YONKERS, N.Y., May 8 (UPI) -- Organic foods do indeed contain less pesticide residues, a study published Wednesday in the journal Food Additives and Contaminants revealed.
However, researchers found up to 23 percent of organic food contained some pesticide residue, including DDT.
"It's not a surprise to me because organic food never claimed to have no pesticide residue it claimed to be grown using no chemical pesticides or fertilizers," said Edward Groth III, senior scientist at Consumer Union in Yonkers, N.Y., and one of the paper's co-authors. "We found that if persistence pesticides such as DDT which have been banned for 30 years were excluded, the number dropped to 13 percent."
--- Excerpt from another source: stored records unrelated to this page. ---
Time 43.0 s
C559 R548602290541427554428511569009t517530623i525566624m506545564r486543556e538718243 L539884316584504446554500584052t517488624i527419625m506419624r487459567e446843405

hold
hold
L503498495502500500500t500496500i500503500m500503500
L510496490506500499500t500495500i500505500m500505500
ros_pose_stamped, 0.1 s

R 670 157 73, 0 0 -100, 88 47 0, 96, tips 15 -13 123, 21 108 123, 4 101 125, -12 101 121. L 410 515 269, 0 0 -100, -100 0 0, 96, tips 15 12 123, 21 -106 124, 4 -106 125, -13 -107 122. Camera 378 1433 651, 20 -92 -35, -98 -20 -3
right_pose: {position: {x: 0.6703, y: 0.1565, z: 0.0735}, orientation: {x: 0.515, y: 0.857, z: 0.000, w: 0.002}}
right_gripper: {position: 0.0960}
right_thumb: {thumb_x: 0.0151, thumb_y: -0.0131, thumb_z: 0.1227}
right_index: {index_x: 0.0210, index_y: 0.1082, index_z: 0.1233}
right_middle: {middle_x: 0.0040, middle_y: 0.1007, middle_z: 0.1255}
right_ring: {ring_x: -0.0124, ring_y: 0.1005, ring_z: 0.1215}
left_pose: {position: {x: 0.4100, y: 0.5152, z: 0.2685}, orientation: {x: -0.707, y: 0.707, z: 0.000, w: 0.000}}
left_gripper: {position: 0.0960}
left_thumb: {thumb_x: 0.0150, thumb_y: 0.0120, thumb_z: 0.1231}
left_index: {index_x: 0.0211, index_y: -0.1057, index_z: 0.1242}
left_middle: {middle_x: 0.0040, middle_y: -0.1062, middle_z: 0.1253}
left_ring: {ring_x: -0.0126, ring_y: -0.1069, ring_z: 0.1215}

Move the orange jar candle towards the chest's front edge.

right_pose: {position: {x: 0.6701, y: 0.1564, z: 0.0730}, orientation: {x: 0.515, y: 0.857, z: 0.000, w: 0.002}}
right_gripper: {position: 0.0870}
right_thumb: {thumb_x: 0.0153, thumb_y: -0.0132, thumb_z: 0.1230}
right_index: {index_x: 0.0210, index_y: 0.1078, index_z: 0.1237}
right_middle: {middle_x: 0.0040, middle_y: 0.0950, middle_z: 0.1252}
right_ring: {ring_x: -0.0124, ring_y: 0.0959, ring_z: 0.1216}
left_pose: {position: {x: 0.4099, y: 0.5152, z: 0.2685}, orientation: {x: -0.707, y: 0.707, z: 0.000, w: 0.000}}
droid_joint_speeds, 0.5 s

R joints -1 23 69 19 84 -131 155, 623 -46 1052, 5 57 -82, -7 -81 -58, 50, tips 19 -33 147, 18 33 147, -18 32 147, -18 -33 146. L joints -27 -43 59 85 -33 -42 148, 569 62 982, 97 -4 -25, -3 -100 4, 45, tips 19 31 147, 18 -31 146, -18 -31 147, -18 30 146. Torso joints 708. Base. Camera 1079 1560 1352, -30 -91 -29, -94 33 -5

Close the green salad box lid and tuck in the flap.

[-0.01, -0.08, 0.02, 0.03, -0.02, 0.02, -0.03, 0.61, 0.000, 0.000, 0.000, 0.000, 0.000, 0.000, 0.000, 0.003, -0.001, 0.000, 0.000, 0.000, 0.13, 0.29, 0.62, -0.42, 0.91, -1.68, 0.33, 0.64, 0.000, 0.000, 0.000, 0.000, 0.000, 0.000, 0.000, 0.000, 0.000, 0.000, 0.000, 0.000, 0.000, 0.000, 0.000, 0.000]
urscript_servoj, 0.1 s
Most pesticides in organic foods can be explained by past pesticide use -- the half-life of DDT is 30 years, so in another 30 years there still will be one-quarter of the DDT present in soil -- or "drift" of pesticide sprays from neighboring fields or mislabeling of food, according to Groth.
The study team included analysts from Consumers Union, the publisher of Consumer Reports magazine, and the Organic Materials Research Institute, an independent research, education and evaluation organization in Eugene, Ore.
"While organic food is something we have studied, this paper was more outside of what we do in our organizations, but we wanted to take advantage of the data collected by the federal government to see if organic food had less pesticide residues because the issue has been surprisingly controversial," Groth said. "Some groups, such as Dennis Avery, director of Global Food Issues have claimed organic foods have just as many residues as foods grown conventionally so that organic food is a fraud.
"The paper is the first published analysis of pesticide residue data in foods grown organically and conventionally and we wanted it published in a peer-reviewed journal," Groth added.
The authors obtained and analyzed test data on pesticide residues in organic and non-organic foods from three independent sources: tests done on selected foods by Consumers Union in 1997; surveys of residues in a wide array of foods on the U.S. market conducted by the Pesticide Data Program of the U.S. Department of Agriculture in 1994 through 1999; and surveys of residues in foods sold in California, tested by the California Department of Pesticide Regulation in 1989 through 1998.
The combined residue data sets covered more than 94,000 food samples from more than 20 different crops. Of those samples, 1,291 were organically grown.
"We've pulled together the best available data on residues in organic produce to generate a clear picture of the category as a whole," said co-author Karen Benbrook, who carried out much of the data analysis for CU. "The USDA data showed that 73 percent of conventionally grown foods had at least one pesticide residue, while 23 percent of organically grown samples of the same crops had any residues."
The researchers found more than 90 percent of the USDA's samples of conventionally grown apples, peaches, pears, strawberries and celery had residues, and conventionally grown crops were six times as likely as organic to contain multiple pesticide residues, Groth said.
"The California data, based on tests with less sensitive detection limits, found residues in 31 percent of conventionally grown foods and only 6.5 percent of organic samples, and found multiple residues nine times as often in conventional samples," Groth explained. "CU tests found residues in 79 percent of conventionally grown samples and 27 percent of organically grown samples, with multiple residues 10 times as common in the former."
The levels of residues found in organic samples were also consistently lower than levels of the same pesticides found in conventional samples in all three sets of residue data. Overall, the data were consistent in all three programs, Groth said.
"I never said I thought organic foods contained pesticide residues. I said that in today's world where food is safer and more abundant that pesticide residues should not alarm anyone," Avery told UPI. "We are so rich and so safe and if we don't smoke, use seatbelts and don't smoke crack, what will kill us?"
Avery continued, "We can't all go organic because according to one Canadian researcher, there would be no room for growing food in the United States if we had enough cattle to produce the manure necessary to grow food organically because a cow needs two acres of feed or 30 acres of land for forage."
Since the Food Quality Protection Act was passed in 1996, the federal government has been trying in to remove the most persistent chemical pesticides such as methylparathion, according to Ken Cook of the Environmental Working Group in Washington, D.C.
"The reasoning for organic food, besides the obvious environmental benefits, is less pesticides residues and therefore the less risk for cancer, neurological problems in children, the less risk of endocrine disrupters in adults or the very reasons the federal government is regulating these chemical pesticides in the first place," Cook told UPI.